A close examination of the record reveals that R.D.S. failed to question the validity of the search on school grounds in either the juvenile court or the circuit court and certainly raised no issue as to which standard should be applied to searches by school resource officers. Although the majority attempts to justify its consideration of the validity of the search by referencing a single, out-of-context comment by the trial judge, it is overwhelmingly clear from the totality of the record that neither party questioned whether the search was valid. Furthermore, the trial court’s mention of probable cause is insufficient to raise an issue that was not set forth in the motion to suppress evidence. See Tenn. R.Crim. P. 12(b)(2)(C), (f).

On appeal, R.D.S. argued for the first time that Deputy Lambert did not have probable cause to search his truck. “It is elementary that a party may not take one position regarding an issue in the trial court, change his strategy or position in mid-stream, and advocate a different ground or reason in [an appellate court].” State v.

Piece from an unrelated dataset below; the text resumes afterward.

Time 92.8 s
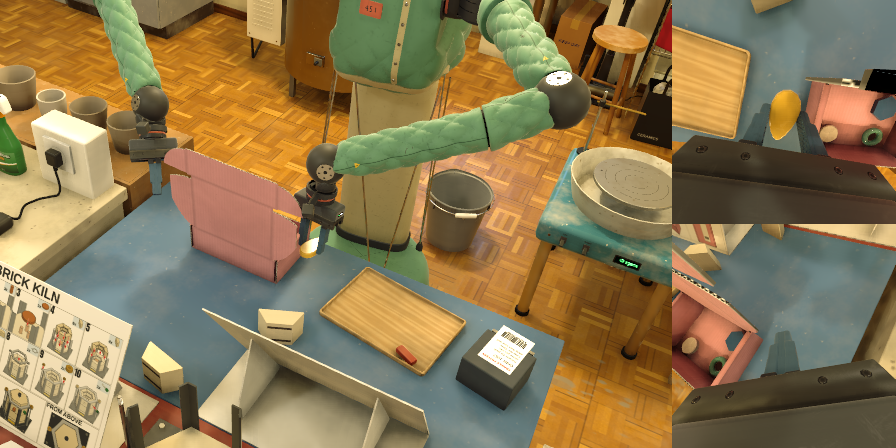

Adkisson, 899 S.W.2d 626, 635-36 (Tenn.Crim.App.1994) (quoting State v. Dobbins, 754 S.W.2d 637, 641 (Tenn.Crim.App.1988)). Further, a trial judge “cannot be put in error as to a matter upon which he did not rule.” Dotson v. State, 2 Tenn.Crim.App. 388, 454 S.W.2d 174, 177 (1970) (quoting Garner v. State ex rel. Askins, 37 Tenn.App. 510, 266 S.W.2d 358, 362 (1954)). Given the failure of R.D.S. to raise the issue of the validity of the search, it should come as no surprise that the trial court failed to state whether it applied the reasonable suspicion standard or the probable cause standard to searches conducted by school resource officers.

As interesting as this issue may be in the abstract, the majority correctly states that the record is devoid of any factors *372that would allow the majority to determine which standard to apply. Faced with an inadequate record, the majority is left to make the abstract pronouncement that a reasonable suspicion standard applies to those officers who are assigned to schools on a “regular basis” and assigned duties “such that he or she may be considered a school official as well as a law enforcement officer.” Deprived of the facts necessary to properly resolve the issue, the majority simply remands this case to the trial court to “develop the record in order for the trial court to determine whether the probable cause or reasonable suspicion standard applies to the search of R.D.S.’s truck.” I would not provide R.D.S. with a second opportunity to develop an issue that he neglected to raise at trial and would await a case in which the issue was properly preserved. I respectfully dissent.